甘孜日报 2018年08月17日
◎格绒追美
当春风和煦,阳光变得柔媚起来的时候,我在康定眺望心灵向往的风景。而心灵那样盲然和放肆,被此起彼伏的欲望煮沸。当我从疲惫中像春柳舒缓过来的时候,我便想像自己摆脱了尘世俗物的情景:在故乡圣山庞措的密林中,享受着温暖的阳光,感受着大地母亲清冽幽静的气息,让心灵纯净,让欲望安伏;夜晚,在林间山崖下的小木屋里修行、看书,在转山和修持的过程中,与先祖和神灵交流,与心中的梦想沟通——啊,我已闻到故乡山林间泥土和森林的蓊郁气息,感应到那可人阳光的抚慰,已然体会到清寥的心境了。这近乎是我退休后的生活远景了。是我有厌世的思想了么?还是来自心灵的呐喊?获得自由身,才会有自由的心灵,日子也才会安适恬淡。又想,那时的故乡已经通了柏油路,有了班车,移动通讯,以及有线电视罢。有了这些,人的力量便大了。有哲人说:所有物质的东西实则是强化人的力量罢了,车子是强化人的脚力,电讯是强化人的耳朵,电视是强化人的眼睛……现代人实现的是祖先们渴望的顺风耳千里驹,只是难以自持的人类被物质左右,走向了异化。同时,我发现人把自己从体力劳动中解放出来之后,人的惰性却加强了,人体蜕化得有些虚弱和荒芜了。时光如飞,我如同大多数人一样,在事物堆中盲然又忙碌。向着灵魂指向的道路前行变得这样艰难。人是多么擅于给自己编织笼子啊。上下班,没完没了的会议,泡制如山的文件,那样多虚虚幻幻自欺欺人的事件、活动,梦一样虚耗着宝贵的生命。我不断拷问灵魂,逼使自己踏上远行的路,我也渐渐学会了亲近自然,感受自然的气息、声音、色彩,体味生命的变化,哺育心灵,让自由的灵魂生出辽阔壮丽的景象……

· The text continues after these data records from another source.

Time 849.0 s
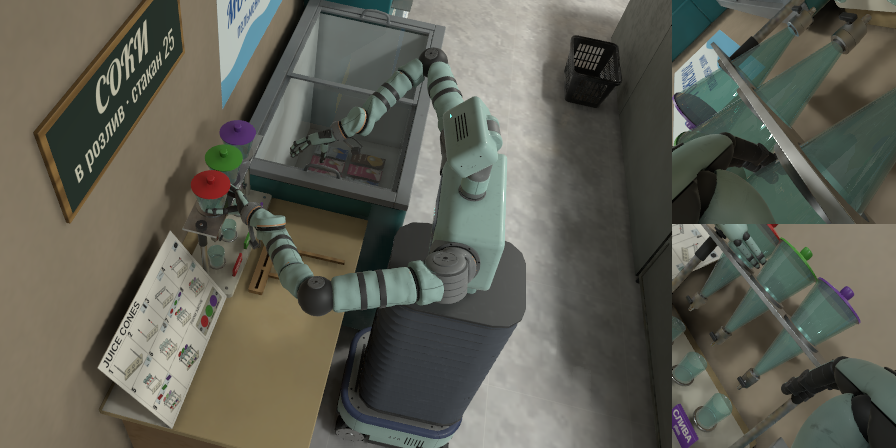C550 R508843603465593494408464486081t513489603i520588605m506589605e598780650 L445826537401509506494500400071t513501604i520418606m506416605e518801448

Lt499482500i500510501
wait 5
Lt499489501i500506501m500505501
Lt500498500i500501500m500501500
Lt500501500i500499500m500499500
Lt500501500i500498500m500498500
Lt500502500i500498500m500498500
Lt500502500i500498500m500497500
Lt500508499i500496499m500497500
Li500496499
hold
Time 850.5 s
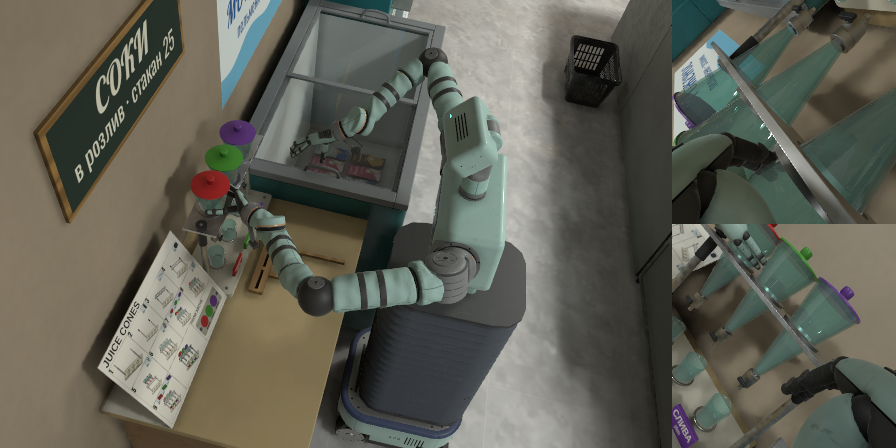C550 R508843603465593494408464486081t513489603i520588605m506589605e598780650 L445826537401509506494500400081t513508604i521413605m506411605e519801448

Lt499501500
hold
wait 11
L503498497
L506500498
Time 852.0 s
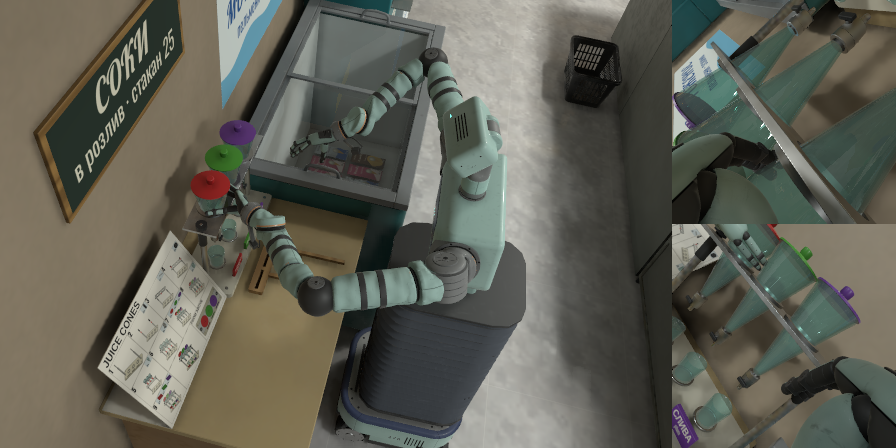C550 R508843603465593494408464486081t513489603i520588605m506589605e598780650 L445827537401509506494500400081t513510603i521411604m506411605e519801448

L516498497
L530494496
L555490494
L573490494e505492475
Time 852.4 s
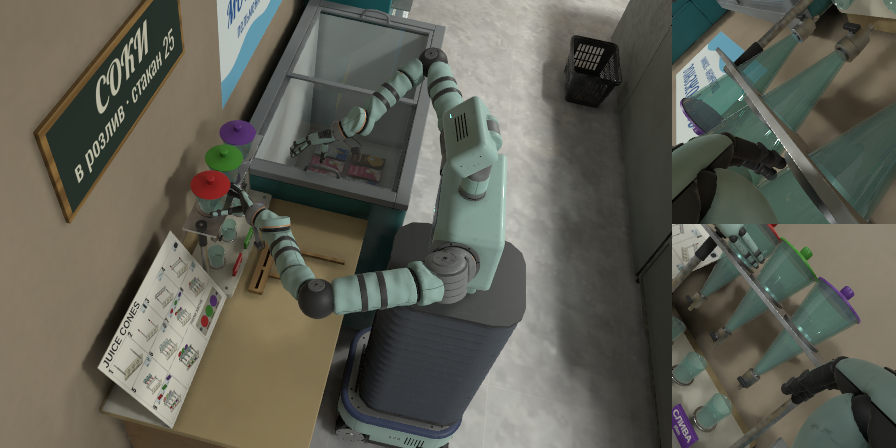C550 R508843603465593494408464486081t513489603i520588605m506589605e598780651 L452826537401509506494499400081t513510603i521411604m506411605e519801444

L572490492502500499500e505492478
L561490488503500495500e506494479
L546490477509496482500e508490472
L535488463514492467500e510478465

我想到一个有些脱俗,从形式主义中走出来的人。大约是70年代,修筑马鞍山公路的时候。筑路队分组,以连队相称。劳动之余,经常需要开会,交代任务,做思想工作,学习。筑路工全是来自各公社的农民。在农民看来,会议显得虚假而没有实际意义。不就是洒汗水多修路么,谁不清楚?况且以劳动量来计算工钱,人人都心知肚明,不会吝啬卖力。他作为连长,不敢不按指挥部的要求开会。于是,他也召集,待大家都到齐了,他问:一连的娃娃们好不好?大家齐声说:好。益西尼玛好不好?大家又大声说:好。那,散会。整个过程不到二分钟时间。连长好,大家都好,那还要求啥呢?!这益西尼玛式的会议在当时广为传扬。当然,他受到批评是难以避免了。
这场蓝莹莹的大水越发涨得汹涌了。把河谷整个儿淹没了。青幽幽的青稞、小麦在水中摇曳。我们没有了出路。人人忙于奔逃。大家拥挤着随一条绳梯往上攀爬,一个个都不让人。最终象密密层层的虮子拥塞成一堆,谁也到不了顶。人们互相踩着拉着,叫着骂着。不断有人掉落,又有人往上爬。一幅世界末日的恐怖景象。在失手坠落的惊叫中,我们三人抓住了一节绳头,向着幽幽青空的深渊坠去。我吓得几乎丢了魂魄。还好,那绳子幽幽晃荡,终于把我们抛到一条土坡上了。康明说,幸运呢,快跟我走。他似乎早有预谋,有一个人在卡则村口等着他。因为绝处逢生,我们三人不胜欢喜地向前跑去。康明还从树丛中找出自己的提包和其它行李。我和桑珠空无一物,拣了一条命已是万分幸运了。那人站在桃树掩映的土路上。他说他都准备好了,有好几头骡子呢。快走,康明说。蓝莹莹的水还在往上蹿呢,水的肚腹都要贴上天的脸儿了。我们骑骡狂奔。最终抵达了那条炎热的河谷里。那斜倚着山脚的村庄都是一溜溜的石砌屋,旱地,两岸的山峦长着稀疏的青杠林。这是桑珠的老家呢。去喝茶?桑珠说。康明和他突然在村子里消失了。太阳曝烤。我的脑袋嗡嗡直响。我的眼怎么也睁不开了。我努力眯缝着眼,方才朦胧中看见一位穿着红毛衣的姑娘。姑娘说:阿哥,你要喝茶吗?我看见他们进去了,我说。没有来,姑娘摇头说。房子因为斜倚山坡,而显得有些倾斜。我更加晕乎起来。我摇晃着身子走出门,远远看见他俩站在有些枯干的核桃树下等我。我们下到谷底,那奔涌的河流里一条条大鱼在自由畅然地游动。一条亮敞的能开上拖拉机的公路向上游伸延而去。我们的心终于落定了,尽管前路漫漫……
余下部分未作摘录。